Weakness Defined/Support Levels Identified
June 11, 2020
Snapshot: US equities opened lower and extending near worst levels with the S&P 500 down -3.7%. All sectors retreat with cyclical/value groups like Energy, Materials and Financials weakest. Reopening beneficiaries such as airline, cruise ship, hotel, some retail and auto industries are the worst performing. Treasury yields are lower with curve flattening. The dollar is weaker vs risk-sensitive yen, but modestly firmer vs other currencies. Curiously, Gold is down -0.50% despite the apparent ‘risk-off’ trade, while risk-on/cyclical beneficiary Copper is up +2.30%. WTI crude is down -9% to $35.83.

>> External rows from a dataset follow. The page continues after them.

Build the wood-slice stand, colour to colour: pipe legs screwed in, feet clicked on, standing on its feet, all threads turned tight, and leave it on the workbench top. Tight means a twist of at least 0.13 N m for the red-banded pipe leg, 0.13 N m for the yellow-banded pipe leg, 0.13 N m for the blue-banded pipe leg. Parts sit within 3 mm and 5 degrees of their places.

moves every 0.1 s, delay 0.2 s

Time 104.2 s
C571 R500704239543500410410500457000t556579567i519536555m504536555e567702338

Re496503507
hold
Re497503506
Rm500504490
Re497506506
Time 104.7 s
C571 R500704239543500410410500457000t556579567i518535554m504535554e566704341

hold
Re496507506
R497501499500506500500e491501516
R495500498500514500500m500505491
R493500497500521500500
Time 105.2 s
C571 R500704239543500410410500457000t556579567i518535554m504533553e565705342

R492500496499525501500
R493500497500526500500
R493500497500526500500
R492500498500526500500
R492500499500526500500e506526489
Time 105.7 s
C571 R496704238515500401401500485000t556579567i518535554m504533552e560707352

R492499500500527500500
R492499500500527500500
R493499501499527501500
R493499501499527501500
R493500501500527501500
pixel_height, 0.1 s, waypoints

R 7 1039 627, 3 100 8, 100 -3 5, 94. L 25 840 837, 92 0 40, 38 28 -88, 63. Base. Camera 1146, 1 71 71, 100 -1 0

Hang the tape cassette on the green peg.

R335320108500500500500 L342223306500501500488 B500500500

- The sell-off mostly attributed to bearish FOMC/Powell takeaways on the economy, rising Covid numbers and concerns of speculative excess from specific investor groups. Rising coronavirus hospitalizations in some US states suddenly in focus after US case counts reaches 2 million. While this has been the case for two weeks, the headlines halt reopening momentum that fed recent cyclical/value equity outperformance.
- Reports still suggest a fifth US coronavirus relief bill will be timed to fill the fiscal support gap in late July.
- US weekly jobless claims mostly in-line at 1.542M and the US Economic Surprise Index continues to improve, up +9.60 to 74.70.
Why? Yesterday’s Fed meeting and Powell press conference weighed on the SPX yesterday afternoon and getting most of the credit for today’s sell-off probably because: 1) policy action and messaging were extremely dovish but maybe not ‘incrementally dovish’; 2) economic commentary was more gloomy than the present narrative and; 3) Powell said the Fed could switch from balance sheet expansion to a yield curve control (YCC), but it currently has no plans to do so.
Gloom? Powell’s commentary on the labor market were definitely gloomy: “…I don’t want to give you a number because it’s going to be a guess, but well into the millions of people who don’t get to go back to their old job and, in fact, there isn’t a…there may not be a job in that industry for them for some time.” You and I know that sounds completely reasonable, but markets were priced for a performance. Powell also wants to remove any ambiguity about monetary resolve in light of last week’s surprisingly strong May Jobs Report and nudge the fifth fiscal stimulus bill closer to the starting line.
Chartist: Initial technical support for the S&P 500 (SPX) is in the 3015-3000 zone. The SPX VWAP 250-day moving average sits at ~3000, which is a popular CTA trigger but most strategies include a 3% buffer, so CTA flows may not be a factor until 2910. And a cluster of technical support levels sit 2800-2900 zone.